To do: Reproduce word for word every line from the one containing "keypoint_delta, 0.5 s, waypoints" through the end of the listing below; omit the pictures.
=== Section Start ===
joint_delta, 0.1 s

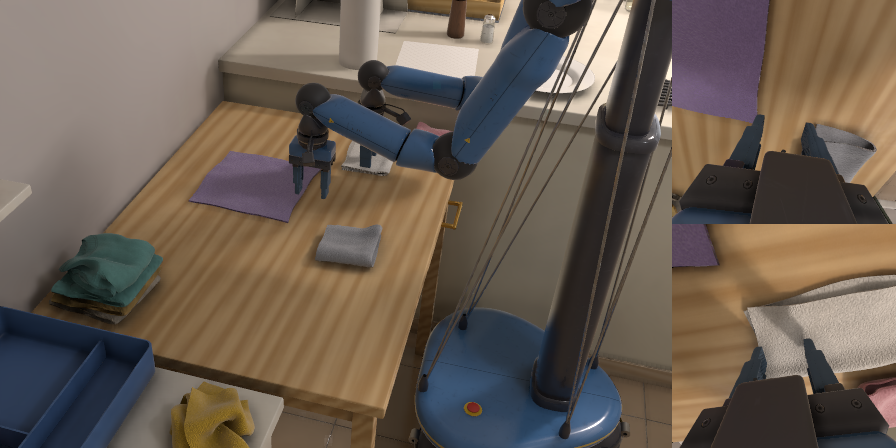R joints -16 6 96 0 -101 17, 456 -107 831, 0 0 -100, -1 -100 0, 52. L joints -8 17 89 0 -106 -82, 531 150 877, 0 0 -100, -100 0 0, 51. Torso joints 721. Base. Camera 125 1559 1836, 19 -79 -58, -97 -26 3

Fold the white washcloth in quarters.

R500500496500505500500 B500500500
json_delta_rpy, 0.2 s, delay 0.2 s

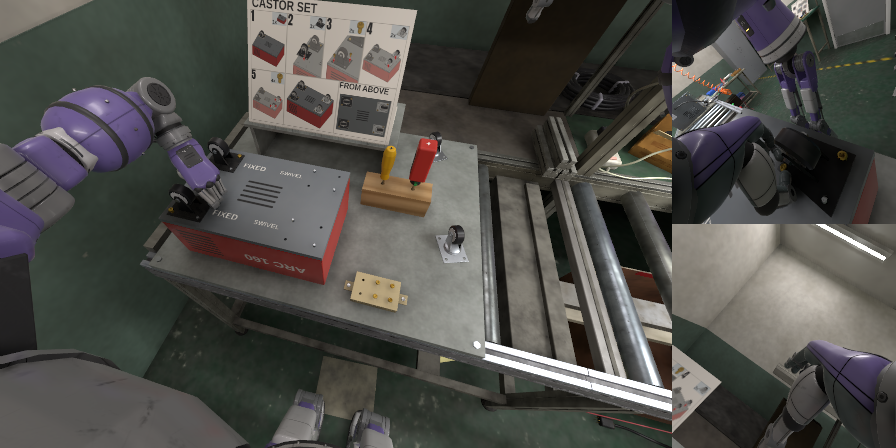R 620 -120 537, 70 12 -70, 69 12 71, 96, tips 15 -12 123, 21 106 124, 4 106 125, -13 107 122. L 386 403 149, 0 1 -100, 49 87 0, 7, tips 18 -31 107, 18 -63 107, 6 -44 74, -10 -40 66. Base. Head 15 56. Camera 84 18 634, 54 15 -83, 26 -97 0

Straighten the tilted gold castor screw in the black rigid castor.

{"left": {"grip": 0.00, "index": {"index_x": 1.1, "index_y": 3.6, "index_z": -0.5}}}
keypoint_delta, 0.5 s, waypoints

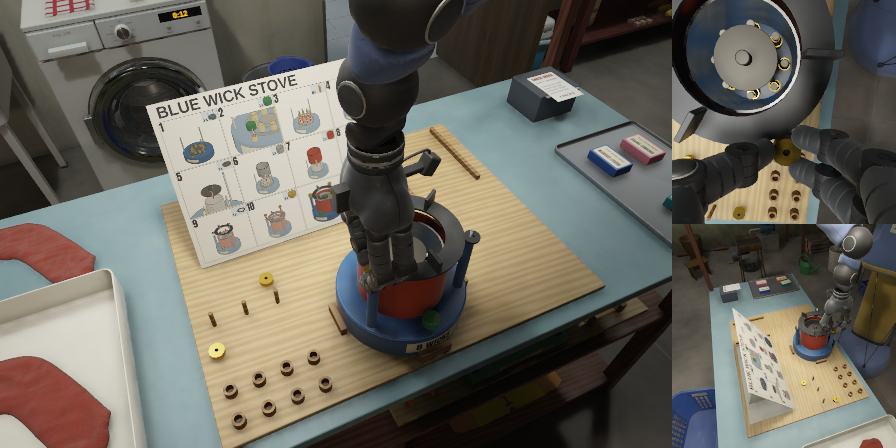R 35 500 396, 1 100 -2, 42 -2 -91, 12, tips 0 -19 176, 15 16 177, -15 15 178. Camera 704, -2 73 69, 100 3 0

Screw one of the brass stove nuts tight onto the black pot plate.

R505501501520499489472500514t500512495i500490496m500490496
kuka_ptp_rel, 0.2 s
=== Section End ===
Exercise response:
keypoint_delta, 0.5 s, waypoints

R 35 500 396, 1 100 -2, 42 -2 -91, 12, tips 0 -19 176, 15 16 177, -15 15 178. Camera 704, -2 73 69, 100 3 0

Screw one of the brass stove nuts tight onto the black pot plate.

R505501501520499489472500514t500512495i500490496m500490496
kuka_ptp_rel, 0.2 s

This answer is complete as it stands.